Investors: The market feels very risky right now. With inflation still very high, and the Federal Reserve aggressively raising rates, I’ll play it safe and invest in short duration treasuries yielding a risk-free 5%.

Stock market: LOL

At first glance, investing in non-volatile assets in response to an unstable and risky market may seem sensible. But it brings to mind one of Warren Buffet’s best pieces of investment advice: “Be greedy when others are fearful, and fearful when others are greedy.” This is the essence of successful investing; take advantage of opportunities when others are too apprehensive to seize them.

At the close of 2022, Wall Street had weathered a backbreaking annual percentage drop. The S &P market cap, the Dow, and Nasdaq fell drastically. It was a year of sharp losses and hefty interest rate hikes. Investors ran scared and turned risk-averse. They abandoned the market and went into safe, predictable government treasuries – investments that promised no variations in outcomes and no surprises.

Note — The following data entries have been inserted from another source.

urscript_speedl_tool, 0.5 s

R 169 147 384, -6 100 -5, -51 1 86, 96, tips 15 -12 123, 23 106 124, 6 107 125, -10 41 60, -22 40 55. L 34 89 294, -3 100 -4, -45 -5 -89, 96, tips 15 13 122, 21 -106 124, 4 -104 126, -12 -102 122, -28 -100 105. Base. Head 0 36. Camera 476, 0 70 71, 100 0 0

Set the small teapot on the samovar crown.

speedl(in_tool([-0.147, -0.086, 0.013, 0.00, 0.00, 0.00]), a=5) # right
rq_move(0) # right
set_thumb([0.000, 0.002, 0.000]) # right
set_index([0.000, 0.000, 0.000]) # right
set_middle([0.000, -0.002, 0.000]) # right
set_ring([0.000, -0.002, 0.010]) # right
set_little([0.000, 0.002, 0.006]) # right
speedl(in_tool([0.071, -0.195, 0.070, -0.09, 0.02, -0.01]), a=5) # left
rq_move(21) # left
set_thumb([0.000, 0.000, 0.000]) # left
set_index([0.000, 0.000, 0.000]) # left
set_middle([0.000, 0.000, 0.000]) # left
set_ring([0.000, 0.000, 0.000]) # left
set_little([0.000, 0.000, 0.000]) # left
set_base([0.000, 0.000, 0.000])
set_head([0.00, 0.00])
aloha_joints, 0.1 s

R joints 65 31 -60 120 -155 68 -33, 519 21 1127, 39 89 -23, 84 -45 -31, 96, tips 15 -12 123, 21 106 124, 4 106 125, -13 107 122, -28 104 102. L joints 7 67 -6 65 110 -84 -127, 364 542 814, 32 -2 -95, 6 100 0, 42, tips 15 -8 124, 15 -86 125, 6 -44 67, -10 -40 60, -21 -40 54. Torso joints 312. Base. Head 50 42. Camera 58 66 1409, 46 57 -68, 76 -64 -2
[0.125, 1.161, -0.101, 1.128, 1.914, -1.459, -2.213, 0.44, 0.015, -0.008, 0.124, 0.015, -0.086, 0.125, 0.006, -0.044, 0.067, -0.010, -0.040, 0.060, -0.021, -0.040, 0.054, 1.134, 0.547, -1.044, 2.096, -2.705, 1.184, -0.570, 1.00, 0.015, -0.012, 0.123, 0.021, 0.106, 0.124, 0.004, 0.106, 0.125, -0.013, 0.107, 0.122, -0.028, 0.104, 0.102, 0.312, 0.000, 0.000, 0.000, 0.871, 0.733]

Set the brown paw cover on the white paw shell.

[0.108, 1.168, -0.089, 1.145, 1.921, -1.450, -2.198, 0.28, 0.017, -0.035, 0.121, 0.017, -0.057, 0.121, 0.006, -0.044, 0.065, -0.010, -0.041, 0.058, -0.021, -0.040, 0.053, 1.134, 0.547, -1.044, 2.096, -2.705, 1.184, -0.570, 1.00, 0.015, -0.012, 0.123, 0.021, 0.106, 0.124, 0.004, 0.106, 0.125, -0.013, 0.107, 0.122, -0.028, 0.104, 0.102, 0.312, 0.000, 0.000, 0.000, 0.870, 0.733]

In hindsight, we can see that the market bottomed on October 13th, 2022, a day when the Consumer Price Index (CPI) came in much higher than expected, with inflation running at 8.2% year over year. By that time, the Federal Reserve had already raised rates five times, with three consecutive hikes of 75 basis points; and they showed no sign of stopping until the inflation was under control.

Curiously, on that day, the market opened down by 1.5% and then, against all odds, managed to close with a 2.5% increase. At that point the market was down about 26% from previous highs. Since then, the market has risen 23% and is only a small percent away from reaching its previous highs. This unpredictability highlights the cruel irony of the market: it tends to be forward-looking and often thrives when things seem bleak on Main Street.

It’s natural for the investor to feel the need to run for cover in a volatile market. But historically, from an investment perspective, it’s always better to stay the course. Investors that abandoned the market after 2022’s debacle are still left with their stable government treasuries, while those who were able to endure the risk are now reaping higher returns. Had those timid investors remained invested, their shares would have ridden the waves and ended up high with the market.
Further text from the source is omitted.